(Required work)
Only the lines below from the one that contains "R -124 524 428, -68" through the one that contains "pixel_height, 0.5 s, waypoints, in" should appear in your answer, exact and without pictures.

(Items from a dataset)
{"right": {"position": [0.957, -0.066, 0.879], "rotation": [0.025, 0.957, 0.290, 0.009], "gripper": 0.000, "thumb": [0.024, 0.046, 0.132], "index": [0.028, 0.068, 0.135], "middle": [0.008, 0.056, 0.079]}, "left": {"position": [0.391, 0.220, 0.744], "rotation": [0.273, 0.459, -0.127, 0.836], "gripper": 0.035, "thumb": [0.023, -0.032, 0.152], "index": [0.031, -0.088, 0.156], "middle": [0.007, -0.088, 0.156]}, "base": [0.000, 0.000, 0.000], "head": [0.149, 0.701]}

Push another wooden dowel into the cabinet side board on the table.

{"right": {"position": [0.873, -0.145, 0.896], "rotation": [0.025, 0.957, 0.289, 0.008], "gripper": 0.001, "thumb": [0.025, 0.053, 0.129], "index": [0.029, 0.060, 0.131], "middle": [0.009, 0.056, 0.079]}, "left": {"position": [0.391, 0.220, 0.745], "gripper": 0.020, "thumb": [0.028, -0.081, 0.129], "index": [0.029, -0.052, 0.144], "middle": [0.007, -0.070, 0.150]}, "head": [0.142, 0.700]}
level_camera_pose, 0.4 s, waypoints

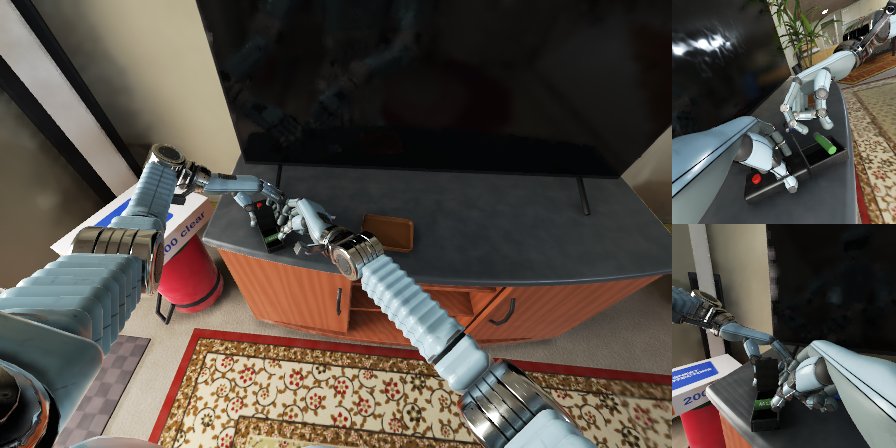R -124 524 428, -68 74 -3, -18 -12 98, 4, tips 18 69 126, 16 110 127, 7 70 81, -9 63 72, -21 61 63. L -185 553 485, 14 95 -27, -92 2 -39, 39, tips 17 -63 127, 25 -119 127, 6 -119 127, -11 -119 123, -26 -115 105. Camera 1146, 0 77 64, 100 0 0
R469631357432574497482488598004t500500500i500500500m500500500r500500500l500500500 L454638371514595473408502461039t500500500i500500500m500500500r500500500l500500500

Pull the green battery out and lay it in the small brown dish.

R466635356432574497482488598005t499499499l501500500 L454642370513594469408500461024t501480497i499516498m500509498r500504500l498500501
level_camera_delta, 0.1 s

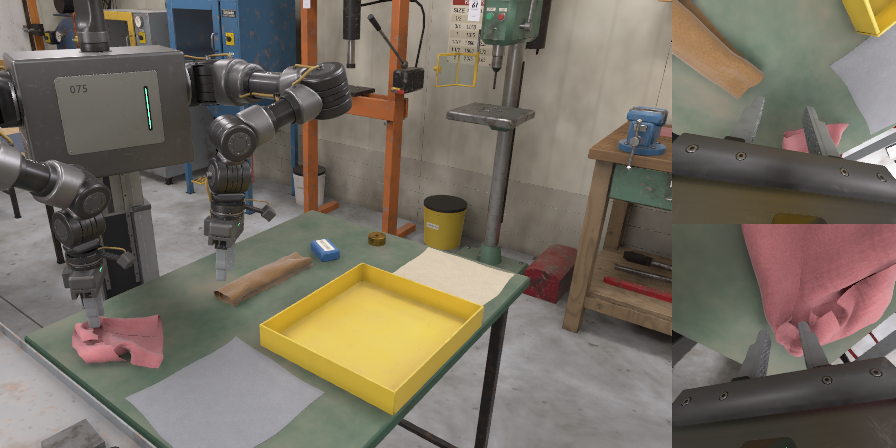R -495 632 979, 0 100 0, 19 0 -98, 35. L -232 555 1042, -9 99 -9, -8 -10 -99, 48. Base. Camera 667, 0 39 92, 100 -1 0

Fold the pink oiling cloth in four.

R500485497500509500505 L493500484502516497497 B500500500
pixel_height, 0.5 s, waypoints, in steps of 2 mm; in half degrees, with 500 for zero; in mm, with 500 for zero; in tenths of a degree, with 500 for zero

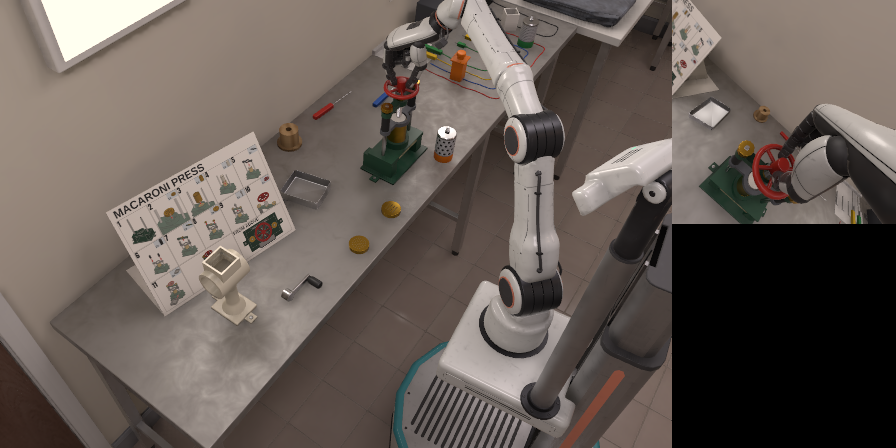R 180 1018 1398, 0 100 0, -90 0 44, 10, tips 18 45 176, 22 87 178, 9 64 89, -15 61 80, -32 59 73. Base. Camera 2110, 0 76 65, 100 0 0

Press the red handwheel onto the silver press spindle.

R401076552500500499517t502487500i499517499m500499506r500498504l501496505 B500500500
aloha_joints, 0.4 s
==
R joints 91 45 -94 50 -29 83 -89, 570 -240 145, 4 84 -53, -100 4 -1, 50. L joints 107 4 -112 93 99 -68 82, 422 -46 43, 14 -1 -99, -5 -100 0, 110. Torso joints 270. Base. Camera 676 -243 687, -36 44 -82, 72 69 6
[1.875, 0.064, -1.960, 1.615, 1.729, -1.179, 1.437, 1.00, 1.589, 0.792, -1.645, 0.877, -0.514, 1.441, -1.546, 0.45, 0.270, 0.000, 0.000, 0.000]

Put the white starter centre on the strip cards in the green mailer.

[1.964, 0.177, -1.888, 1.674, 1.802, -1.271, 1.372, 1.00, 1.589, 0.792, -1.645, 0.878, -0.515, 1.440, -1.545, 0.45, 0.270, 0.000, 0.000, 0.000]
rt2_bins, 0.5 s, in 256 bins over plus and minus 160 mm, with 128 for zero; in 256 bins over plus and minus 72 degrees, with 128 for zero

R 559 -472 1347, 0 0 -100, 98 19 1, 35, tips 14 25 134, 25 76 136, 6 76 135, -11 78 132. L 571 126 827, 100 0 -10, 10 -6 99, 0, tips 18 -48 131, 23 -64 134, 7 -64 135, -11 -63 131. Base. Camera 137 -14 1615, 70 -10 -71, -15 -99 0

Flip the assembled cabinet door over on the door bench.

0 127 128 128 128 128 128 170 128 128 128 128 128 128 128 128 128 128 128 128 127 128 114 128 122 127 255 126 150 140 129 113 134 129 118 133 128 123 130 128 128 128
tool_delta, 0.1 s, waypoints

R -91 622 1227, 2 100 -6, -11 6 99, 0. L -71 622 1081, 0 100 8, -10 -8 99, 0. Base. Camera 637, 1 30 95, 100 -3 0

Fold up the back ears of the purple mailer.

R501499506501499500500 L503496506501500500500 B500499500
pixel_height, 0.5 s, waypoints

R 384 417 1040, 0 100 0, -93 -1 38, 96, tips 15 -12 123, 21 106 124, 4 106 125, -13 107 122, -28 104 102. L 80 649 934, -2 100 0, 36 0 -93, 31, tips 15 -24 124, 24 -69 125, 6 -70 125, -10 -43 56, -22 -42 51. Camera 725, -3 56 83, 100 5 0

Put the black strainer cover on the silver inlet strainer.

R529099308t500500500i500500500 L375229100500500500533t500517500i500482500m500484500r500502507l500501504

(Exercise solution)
R -124 524 428, -68 74 -3, -18 -12 98, 4, tips 18 69 126, 16 110 127, 7 70 81, -9 63 72, -21 61 63. L -185 553 485, 14 95 -27, -92 2 -39, 39, tips 17 -63 127, 25 -119 127, 6 -119 127, -11 -119 123, -26 -115 105. Camera 1146, 0 77 64, 100 0 0
R469631357432574497482488598004t500500500i500500500m500500500r500500500l500500500 L454638371514595473408502461039t500500500i500500500m500500500r500500500l500500500

Pull the green battery out and lay it in the small brown dish.

R466635356432574497482488598005t499499499l501500500 L454642370513594469408500461024t501480497i499516498m500509498r500504500l498500501
level_camera_delta, 0.1 s

R -495 632 979, 0 100 0, 19 0 -98, 35. L -232 555 1042, -9 99 -9, -8 -10 -99, 48. Base. Camera 667, 0 39 92, 100 -1 0

Fold the pink oiling cloth in four.

R500485497500509500505 L493500484502516497497 B500500500
pixel_height, 0.5 s, waypoints, in steps of 2 mm; in half degrees, with 500 for zero; in mm, with 500 for zero; in tenths of a degree, with 500 for zero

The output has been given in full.